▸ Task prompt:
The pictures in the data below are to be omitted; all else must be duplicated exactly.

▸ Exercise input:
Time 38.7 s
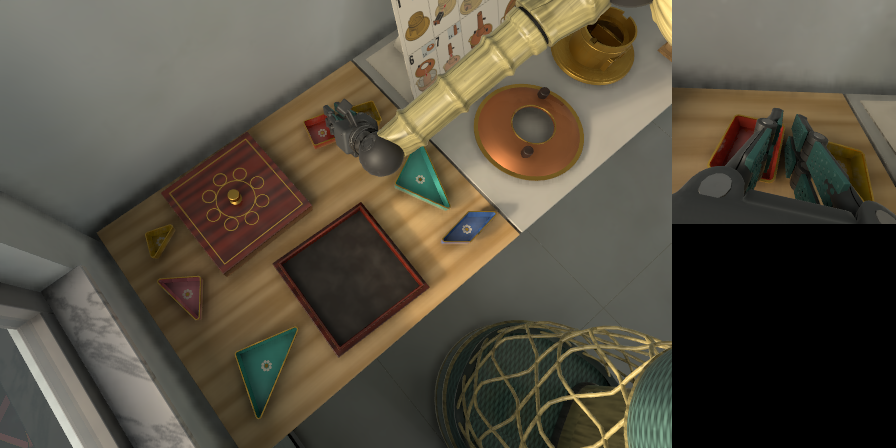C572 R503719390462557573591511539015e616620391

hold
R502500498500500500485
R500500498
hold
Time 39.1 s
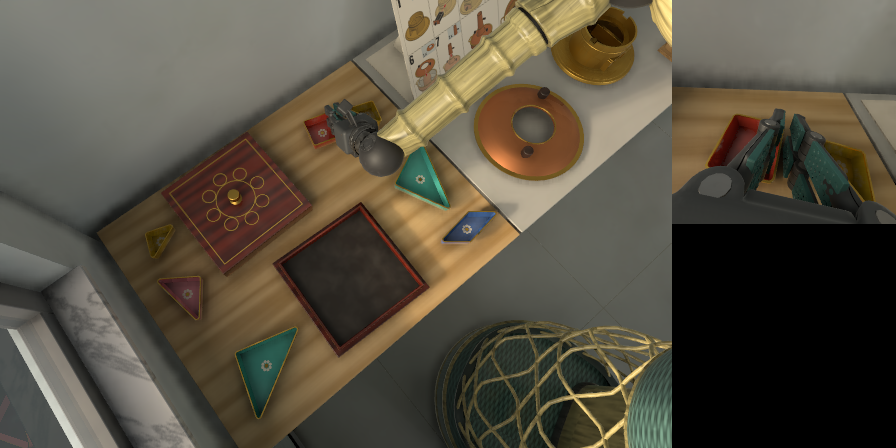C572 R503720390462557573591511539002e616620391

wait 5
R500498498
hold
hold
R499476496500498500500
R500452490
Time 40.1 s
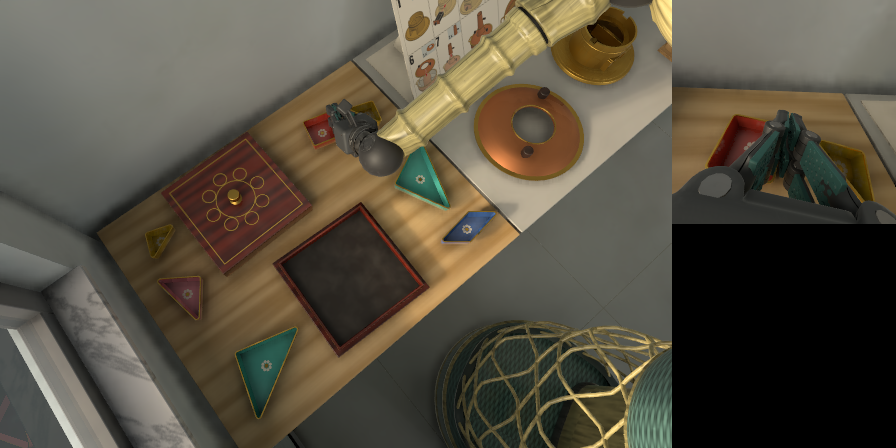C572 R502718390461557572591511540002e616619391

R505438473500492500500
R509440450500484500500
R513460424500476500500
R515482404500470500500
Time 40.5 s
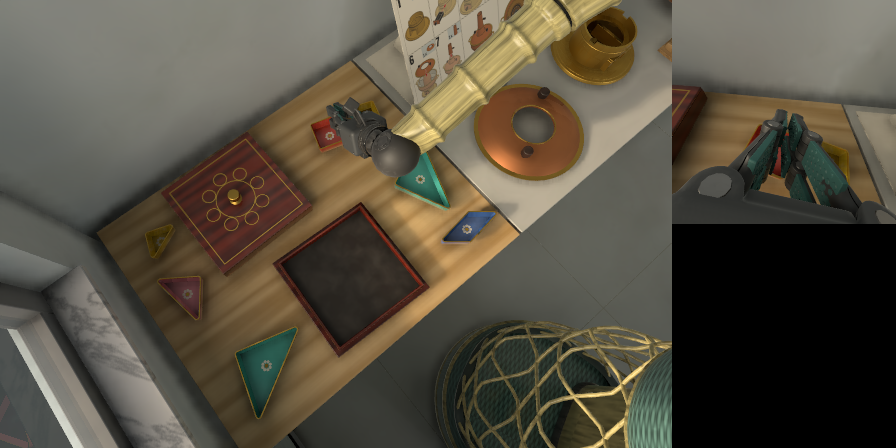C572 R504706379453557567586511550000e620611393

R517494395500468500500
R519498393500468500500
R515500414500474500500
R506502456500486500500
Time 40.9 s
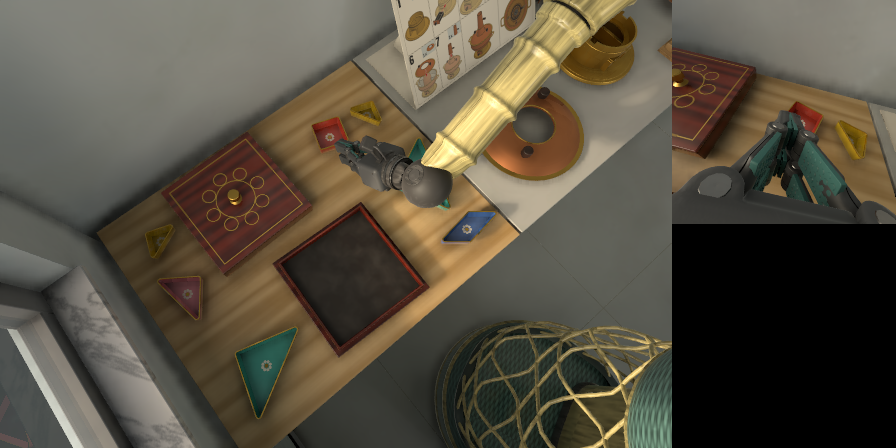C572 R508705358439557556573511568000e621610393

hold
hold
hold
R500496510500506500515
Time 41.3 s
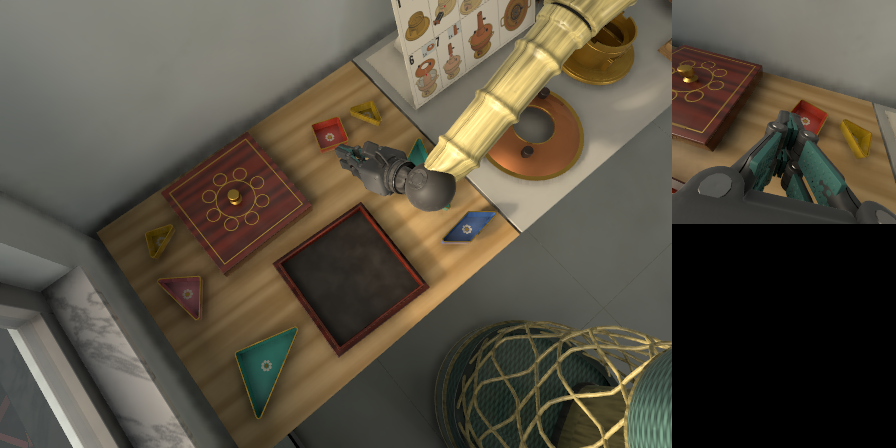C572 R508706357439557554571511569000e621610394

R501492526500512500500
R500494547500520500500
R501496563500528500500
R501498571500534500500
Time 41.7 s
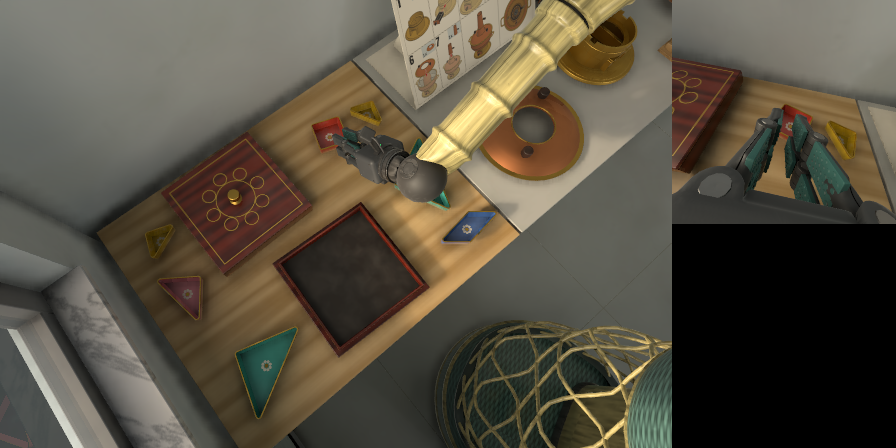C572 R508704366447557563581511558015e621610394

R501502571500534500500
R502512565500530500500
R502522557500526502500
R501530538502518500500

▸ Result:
Time 38.7 s
C572 R503719390462557573591511539015e616620391

hold
R502500498500500500485
R500500498
hold
Time 39.1 s
C572 R503720390462557573591511539002e616620391

wait 5
R500498498
hold
hold
R499476496500498500500
R500452490
Time 40.1 s
C572 R502718390461557572591511540002e616619391

R505438473500492500500
R509440450500484500500
R513460424500476500500
R515482404500470500500
Time 40.5 s
C572 R504706379453557567586511550000e620611393

R517494395500468500500
R519498393500468500500
R515500414500474500500
R506502456500486500500
Time 40.9 s
C572 R508705358439557556573511568000e621610393

hold
hold
hold
R500496510500506500515
Time 41.3 s
C572 R508706357439557554571511569000e621610394

R501492526500512500500
R500494547500520500500
R501496563500528500500
R501498571500534500500
Time 41.7 s
C572 R508704366447557563581511558015e621610394

R501502571500534500500
R502512565500530500500
R502522557500526502500
R501530538502518500500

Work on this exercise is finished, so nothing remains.